US crude futures were little changed above $116 a barrel on Monday, pausing after jumping more than 3 percent last week as better-than-expected US jobs data eased worries about health of the world's biggest energy consumer. NYMEX crude for June delivery fell 17 cents to $116.15 a barrel in Globex electronic trading by 2240 GMT. It rose $3.80 to settle at $116.32 a barrel on Friday.
Tensions between Iran and Western powers continued to provide support for oil prices. Iran's leader Ayatollah Ali Khamenei said on Sunday Tehran will not give up its rights in the face of Western pressure, two days after major powers said they would make a new offer to convince the Middle Eastern nation to halt its nuclear plans.

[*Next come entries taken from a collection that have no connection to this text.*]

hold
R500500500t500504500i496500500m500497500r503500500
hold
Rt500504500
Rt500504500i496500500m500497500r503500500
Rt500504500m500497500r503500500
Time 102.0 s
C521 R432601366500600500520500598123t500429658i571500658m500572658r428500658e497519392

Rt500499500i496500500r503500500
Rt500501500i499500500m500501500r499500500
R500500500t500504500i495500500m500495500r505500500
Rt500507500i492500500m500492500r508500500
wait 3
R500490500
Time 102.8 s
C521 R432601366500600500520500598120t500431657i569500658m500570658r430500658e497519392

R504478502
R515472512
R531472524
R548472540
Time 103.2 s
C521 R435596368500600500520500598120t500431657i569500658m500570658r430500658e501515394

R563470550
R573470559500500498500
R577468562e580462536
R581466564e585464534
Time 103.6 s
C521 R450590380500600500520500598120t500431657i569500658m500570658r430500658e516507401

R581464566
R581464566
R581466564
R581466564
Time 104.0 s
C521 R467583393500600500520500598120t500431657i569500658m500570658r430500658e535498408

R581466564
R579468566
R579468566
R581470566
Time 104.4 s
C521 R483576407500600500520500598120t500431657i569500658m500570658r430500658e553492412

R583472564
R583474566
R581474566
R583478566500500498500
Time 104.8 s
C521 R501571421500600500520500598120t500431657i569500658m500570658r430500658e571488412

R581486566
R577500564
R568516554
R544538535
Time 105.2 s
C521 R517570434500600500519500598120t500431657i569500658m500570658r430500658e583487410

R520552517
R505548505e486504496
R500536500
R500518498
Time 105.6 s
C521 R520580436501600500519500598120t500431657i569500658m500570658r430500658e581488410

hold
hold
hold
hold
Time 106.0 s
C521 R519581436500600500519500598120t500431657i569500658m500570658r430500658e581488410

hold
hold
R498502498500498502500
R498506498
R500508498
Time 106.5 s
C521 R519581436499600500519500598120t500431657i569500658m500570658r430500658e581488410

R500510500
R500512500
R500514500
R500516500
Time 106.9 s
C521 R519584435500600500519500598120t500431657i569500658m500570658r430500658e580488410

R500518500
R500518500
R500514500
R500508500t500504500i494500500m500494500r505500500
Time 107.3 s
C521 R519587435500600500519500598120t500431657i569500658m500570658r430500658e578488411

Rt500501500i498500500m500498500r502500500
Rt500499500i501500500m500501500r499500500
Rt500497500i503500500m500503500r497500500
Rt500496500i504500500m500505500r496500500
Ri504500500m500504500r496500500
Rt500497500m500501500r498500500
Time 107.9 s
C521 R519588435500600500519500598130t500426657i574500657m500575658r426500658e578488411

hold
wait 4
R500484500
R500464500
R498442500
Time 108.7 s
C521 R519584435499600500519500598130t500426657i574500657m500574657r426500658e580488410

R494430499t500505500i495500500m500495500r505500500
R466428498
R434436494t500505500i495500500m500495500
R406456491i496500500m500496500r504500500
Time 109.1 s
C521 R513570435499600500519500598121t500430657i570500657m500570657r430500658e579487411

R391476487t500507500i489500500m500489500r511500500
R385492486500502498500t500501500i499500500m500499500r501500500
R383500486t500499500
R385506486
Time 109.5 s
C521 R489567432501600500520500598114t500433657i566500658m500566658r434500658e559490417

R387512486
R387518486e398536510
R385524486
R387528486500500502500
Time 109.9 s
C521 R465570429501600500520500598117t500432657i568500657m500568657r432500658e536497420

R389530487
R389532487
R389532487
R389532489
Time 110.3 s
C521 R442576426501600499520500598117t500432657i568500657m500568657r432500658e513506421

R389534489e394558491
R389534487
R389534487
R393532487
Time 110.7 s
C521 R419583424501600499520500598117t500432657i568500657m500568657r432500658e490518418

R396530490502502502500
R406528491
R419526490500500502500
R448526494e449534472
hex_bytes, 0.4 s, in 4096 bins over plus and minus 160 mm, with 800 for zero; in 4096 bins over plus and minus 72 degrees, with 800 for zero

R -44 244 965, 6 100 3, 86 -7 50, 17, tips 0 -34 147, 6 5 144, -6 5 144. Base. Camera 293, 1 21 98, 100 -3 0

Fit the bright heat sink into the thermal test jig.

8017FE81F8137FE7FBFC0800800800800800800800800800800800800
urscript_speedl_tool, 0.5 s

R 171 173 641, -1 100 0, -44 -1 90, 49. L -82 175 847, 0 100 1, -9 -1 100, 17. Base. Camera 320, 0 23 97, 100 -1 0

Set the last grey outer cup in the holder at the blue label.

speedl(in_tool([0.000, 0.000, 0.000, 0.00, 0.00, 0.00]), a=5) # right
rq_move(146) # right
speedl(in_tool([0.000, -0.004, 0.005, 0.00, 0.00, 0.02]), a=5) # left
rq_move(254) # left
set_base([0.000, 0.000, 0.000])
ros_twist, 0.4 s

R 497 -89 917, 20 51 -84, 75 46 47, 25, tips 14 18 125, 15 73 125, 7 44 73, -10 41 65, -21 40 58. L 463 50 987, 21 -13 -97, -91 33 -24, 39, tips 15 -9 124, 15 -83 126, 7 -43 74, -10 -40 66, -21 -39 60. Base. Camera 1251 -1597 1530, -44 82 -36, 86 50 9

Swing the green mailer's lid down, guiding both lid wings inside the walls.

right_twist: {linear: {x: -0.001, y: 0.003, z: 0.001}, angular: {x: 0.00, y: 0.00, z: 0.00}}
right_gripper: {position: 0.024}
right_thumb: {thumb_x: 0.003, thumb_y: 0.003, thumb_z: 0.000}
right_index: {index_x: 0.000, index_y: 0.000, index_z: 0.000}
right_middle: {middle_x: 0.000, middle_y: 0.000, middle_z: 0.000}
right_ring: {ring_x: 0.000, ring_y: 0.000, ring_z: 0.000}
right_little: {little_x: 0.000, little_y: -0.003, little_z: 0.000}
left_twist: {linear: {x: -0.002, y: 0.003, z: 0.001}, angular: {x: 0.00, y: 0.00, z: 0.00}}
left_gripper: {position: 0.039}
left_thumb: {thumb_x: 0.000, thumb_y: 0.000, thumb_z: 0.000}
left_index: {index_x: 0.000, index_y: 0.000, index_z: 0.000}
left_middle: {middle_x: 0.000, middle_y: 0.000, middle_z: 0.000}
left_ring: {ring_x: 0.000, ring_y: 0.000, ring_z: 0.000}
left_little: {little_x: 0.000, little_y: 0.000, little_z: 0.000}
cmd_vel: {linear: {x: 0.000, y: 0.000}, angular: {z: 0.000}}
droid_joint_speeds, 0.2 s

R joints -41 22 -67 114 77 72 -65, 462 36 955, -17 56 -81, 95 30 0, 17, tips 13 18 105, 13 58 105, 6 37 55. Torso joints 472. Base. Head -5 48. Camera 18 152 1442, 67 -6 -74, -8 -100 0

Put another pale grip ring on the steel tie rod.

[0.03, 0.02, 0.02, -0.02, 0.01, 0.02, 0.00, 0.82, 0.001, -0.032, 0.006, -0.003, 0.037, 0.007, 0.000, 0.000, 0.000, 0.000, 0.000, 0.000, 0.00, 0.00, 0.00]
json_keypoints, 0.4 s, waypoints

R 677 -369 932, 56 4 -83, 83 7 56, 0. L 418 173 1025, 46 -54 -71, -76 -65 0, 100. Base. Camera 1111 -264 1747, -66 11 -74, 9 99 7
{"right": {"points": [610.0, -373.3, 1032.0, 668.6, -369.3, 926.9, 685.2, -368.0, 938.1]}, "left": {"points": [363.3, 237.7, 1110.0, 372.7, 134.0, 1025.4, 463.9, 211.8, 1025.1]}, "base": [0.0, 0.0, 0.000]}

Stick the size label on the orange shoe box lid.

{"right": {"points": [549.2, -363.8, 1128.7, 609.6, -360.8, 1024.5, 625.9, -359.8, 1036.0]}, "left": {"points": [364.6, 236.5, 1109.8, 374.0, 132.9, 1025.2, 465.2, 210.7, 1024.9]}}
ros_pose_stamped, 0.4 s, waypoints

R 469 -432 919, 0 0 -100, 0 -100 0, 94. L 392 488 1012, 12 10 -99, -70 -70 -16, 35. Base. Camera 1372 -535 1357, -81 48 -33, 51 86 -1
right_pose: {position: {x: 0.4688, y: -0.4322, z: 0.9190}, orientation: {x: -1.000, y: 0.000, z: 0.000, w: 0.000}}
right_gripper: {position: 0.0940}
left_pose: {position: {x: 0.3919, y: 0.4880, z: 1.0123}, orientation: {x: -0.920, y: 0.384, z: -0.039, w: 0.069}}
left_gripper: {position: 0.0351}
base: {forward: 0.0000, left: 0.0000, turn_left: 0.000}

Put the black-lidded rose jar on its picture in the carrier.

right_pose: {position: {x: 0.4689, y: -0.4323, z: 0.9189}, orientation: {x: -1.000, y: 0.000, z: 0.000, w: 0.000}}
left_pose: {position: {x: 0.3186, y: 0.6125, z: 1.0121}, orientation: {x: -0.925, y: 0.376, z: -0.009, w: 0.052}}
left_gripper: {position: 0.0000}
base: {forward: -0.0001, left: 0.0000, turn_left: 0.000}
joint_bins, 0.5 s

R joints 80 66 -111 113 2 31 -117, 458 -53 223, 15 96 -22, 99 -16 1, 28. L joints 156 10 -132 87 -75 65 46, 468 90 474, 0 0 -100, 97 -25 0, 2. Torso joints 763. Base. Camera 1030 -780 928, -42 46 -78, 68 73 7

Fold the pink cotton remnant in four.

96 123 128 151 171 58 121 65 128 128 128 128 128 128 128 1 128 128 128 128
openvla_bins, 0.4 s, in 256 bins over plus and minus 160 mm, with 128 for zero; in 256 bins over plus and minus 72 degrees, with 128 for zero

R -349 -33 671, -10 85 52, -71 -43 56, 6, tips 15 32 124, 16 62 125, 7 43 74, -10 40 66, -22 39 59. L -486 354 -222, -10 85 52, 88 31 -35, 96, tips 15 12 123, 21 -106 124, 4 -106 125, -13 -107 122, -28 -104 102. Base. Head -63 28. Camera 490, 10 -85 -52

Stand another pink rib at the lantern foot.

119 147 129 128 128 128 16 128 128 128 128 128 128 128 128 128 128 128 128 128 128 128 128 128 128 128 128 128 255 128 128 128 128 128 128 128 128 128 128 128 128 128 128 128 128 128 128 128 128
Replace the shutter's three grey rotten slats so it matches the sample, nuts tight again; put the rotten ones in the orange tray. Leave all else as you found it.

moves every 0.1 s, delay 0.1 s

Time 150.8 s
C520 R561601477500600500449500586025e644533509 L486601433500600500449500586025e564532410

Royal Dutch Shell shut more of its production in Nigeria after a fresh militant attack on Saturday on a flowstation in the oil-rich Niger Delta, where local militants have stepped up a campaign of violence.
"A few oil delivery lines are affected and some oil has spilled into the environment," a Shell spokesman said. Recent violence has already knocked 164,000 barrels a day of Shell production in Nigeria.
The Turkish army said on Saturday that it killed more than 150 Kurdish PKK fighters in air strikes in northern Iraq last week, but the rebel group denied this and security forces in the region also expressed scepticism. Crude oil speculators on the New York Mercantile Exchange cut net long positions last week, according to data from the Commodity Futures Trading Commission released Friday.